Until the late 19th century it was accepted that the earliest phase of Greek history, the Mykenean, immediately preceded the classical Hellenic age. Then, in the excavation of Tel-el-Amarna, the ancient Akhetaten, the capital city of the heretic 18th dynasty pharaoh Akhnaton, Mykenean pottery of types IIIA and IIIB was found. Because Akhetaton was only occupied for around twenty years, the pottery could be securely dated - and it was 500 years earlier than previously accepted, opening a huge gap between the phases of Greek history. Greek scholars were outraged. There was nothing in either the archaeology or the written documents to suggest such a thing. Nevertheless, the Egyptologists prevailed, and the Mykenean chronology was duly displaced by the required amount. But the problems noted at the time have not gone away.

First of these is that the two cultures are too similar for there to have been a 500 year interregnum between the two. The second is the "Homeric problem". Homer, writing after the dark age, displays a detailed knowledge of the world that came before it. This is especially surprising given problem number three. The Greeks are supposed to have lost the art of writing for the whole period, yet within a few decades of rediscovering it were producing some of their greatest literary works. This is odd, to say the least.

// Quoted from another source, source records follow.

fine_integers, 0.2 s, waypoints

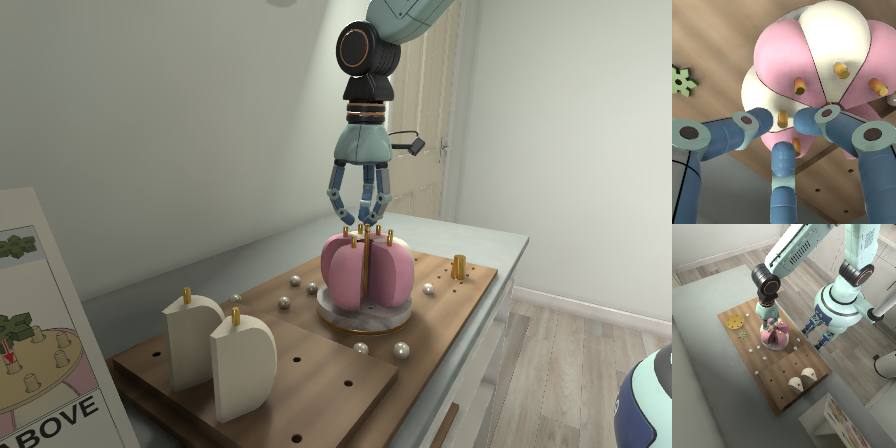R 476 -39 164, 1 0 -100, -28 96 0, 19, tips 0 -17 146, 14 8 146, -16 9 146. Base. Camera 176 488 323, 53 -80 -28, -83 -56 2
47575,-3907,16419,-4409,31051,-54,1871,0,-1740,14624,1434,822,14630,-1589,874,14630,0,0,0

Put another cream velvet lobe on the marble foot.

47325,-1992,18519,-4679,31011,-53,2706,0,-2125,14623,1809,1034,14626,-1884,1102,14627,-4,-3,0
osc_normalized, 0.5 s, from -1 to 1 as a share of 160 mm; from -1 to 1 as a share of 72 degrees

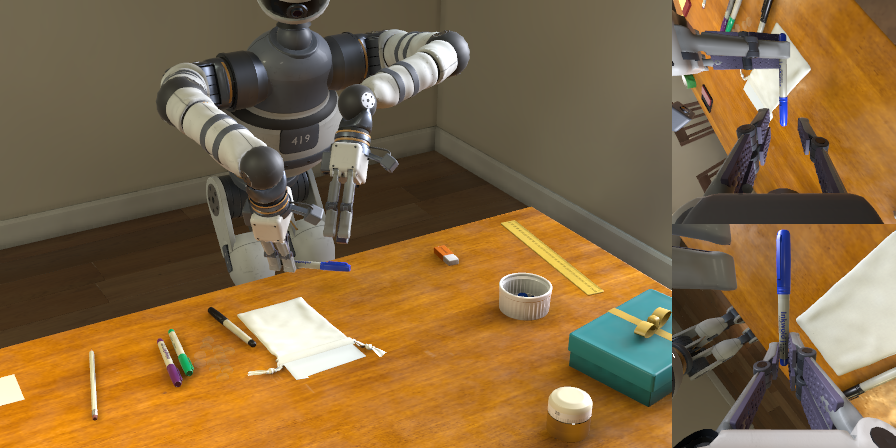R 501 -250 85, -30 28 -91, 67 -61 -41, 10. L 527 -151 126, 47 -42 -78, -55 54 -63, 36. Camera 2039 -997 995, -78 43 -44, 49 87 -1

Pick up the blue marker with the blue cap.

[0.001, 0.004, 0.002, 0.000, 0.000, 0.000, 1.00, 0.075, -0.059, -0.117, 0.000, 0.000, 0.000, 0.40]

In the words of the Cambridge Ancient History

The dating of the stages of occupation in the Palestinian towns of the Late Bronze Age is almost entirely dependent on pottery. Datble objects such as royal scarabs are regrettably unreliable. Often their find spot is uncertain. Even when the evidence on this is reasonably precise, it is often clear it is often clear that either the scarab was an heirloom, or was a later copy...

Or to put it more honestly, datable Egyptian objects are consistently found in later strata than expected (often much later). There is no evidence that these artefacts were heirlooms or copies, other than that they were found in the wrong strata, and these are purely ad hoc explanations. Nor are they credible - there is no reason why the Canaanites would have done this. Scarabs were the symbols of the Egyptian ruling power, and marked the authority of the Pharaohs.

The Problem

It can easily be seen that on the basis of these two chronologies, the Exodus falls in the New Kingdom period. As many historians have pointed out, this causes an immediate problem, for this period represents the peak of Egyptian power under pharaohs like Tuthmoses III, Amenhotep III and Rameses II, among others. There is nothing in the archaeological record to show there was any conquest of Canaan at this time. Neither is there anything in the Bible to suggest an Egyptian presence there, although they were in almost permanent control of the region throughout the New Kingdom, with only a few short breaks.